As an Italian, I share with other Europeans a different vantage point from that of Springsteen’s American fans. Here’s an American who in our most beloved American form of expression—rock and roll—voices some of our concerns about American society and America’s role in the world. One cannot help but be intrigued by the sight of 100,000 Romans in the Circus Maximus raising their fists and singing happily that they are “born in the U.S.A.” Yet we have an unmistakable feeling that he is also singing about us. The America that Springsteen’s worldwide fans love is not the physical and tangible United States of Ronald Reagan, Donald Trump, or even Hillary Clinton, but an ideal place of the mind—“not another country,” as the Italian writer Cesare Pavese put it in the 1940s, “but the great theater on which, more frankly and openly, everybody’s drama [is] being staged,” allowing us to see “our own drama develop on a much larger screen.” Pavese was referring to the writers of the Great Depression. But so was Bruce Springsteen in 2016, when in his Rome concert he took a request from a workers’ cooperative from the small town of Monterotondo, and sang “The Ghost of Tom Joad.”

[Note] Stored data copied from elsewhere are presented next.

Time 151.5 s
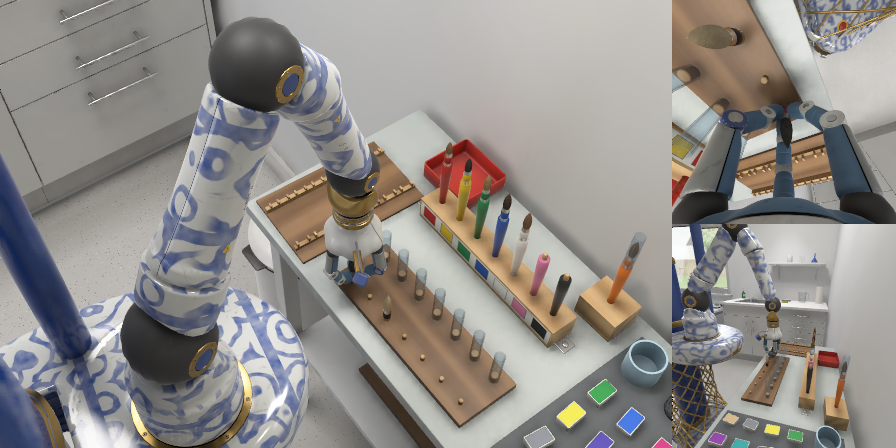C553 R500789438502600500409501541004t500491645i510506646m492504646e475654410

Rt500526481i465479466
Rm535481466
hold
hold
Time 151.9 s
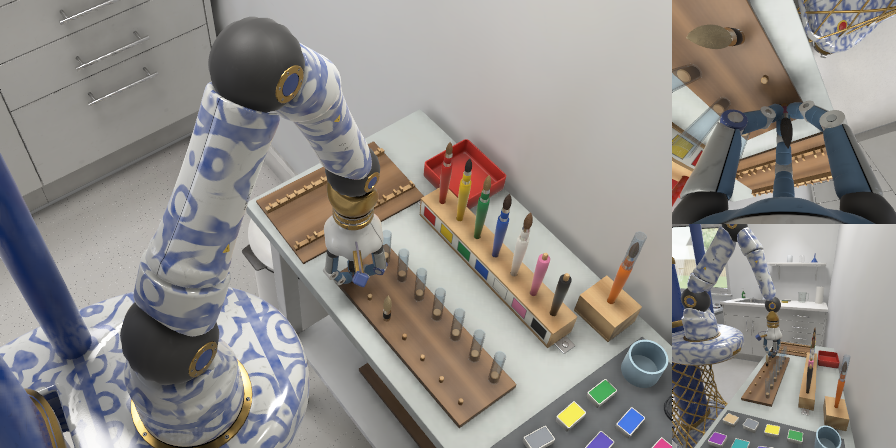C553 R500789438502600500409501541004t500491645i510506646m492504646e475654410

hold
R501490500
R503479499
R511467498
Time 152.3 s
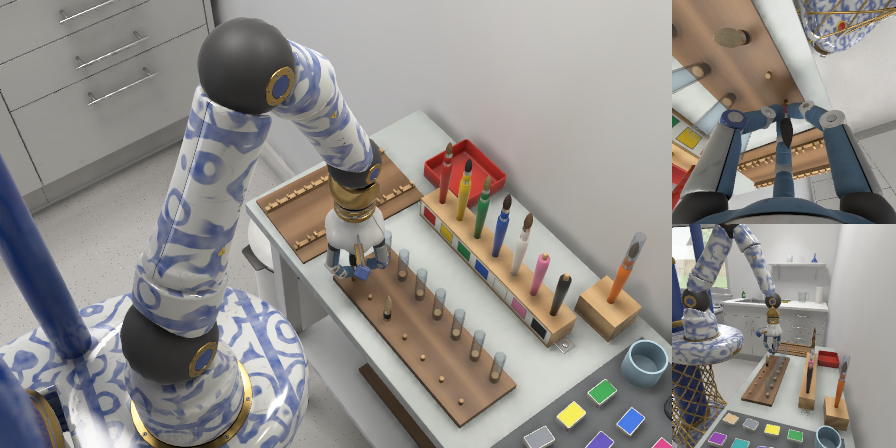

Finally, one expects from an autobiography also a search for self-awareness, a dialogic exploration of one’s own subjectivity through writing. Springsteen makes an honest effort at self-discovery, and the result is occasionally predictable and even bland, but more often daring and surprising. An unexpected word returns again and again in the book: “rage.” It’s a rage that is bred from his childhood (“When I became of school age and had to conform to a time schedule, it sent me into an inner rage …”); is mirrored in his father’s temper (“my poor old pop tearing up the house in an alcohol-fueled rage in the dead of the night”; “all passive anger until he’d break and rage, then return to his beer and moonlike silence”); is vented in his own behavior (“I would use speed and recklessness to communicate my rage and anger”); and poisons his relationships (“I was sliding back toward the chasm where rage, fear, distrust, insecurity and a family-patented misogyny made war with my better angels”). There is also a happiness, he writes, that is “the bright brother of my depression.” Just as the euphoria of his youthful songs stands in relief against a backdrop of class struggle and family tensions, likewise the athletic and irrepressible Bruce Springsteen we see on stage has emerged from a depression that he has exorcised with psychoanalysis and medicines, and with the work of writing this book.
“I fought my whole life,” he concludes, “because I wanted to hear and know the whole story, my story, our story, and understand as much of it as I could. I wanted to understand in order to free myself of its most damning influences, its malevolent forces, to celebrate and honor its beauty. … I don’t know if I’ve done that, and the devil is always just a day away.”
Bruce Springsteen has come a long way and taken us along for the ride. Yet, the old “demons that seek to destroy us” haven’t disappeared. The hellhounds are still on the trail, and music and words are the weapons we have to hold them off.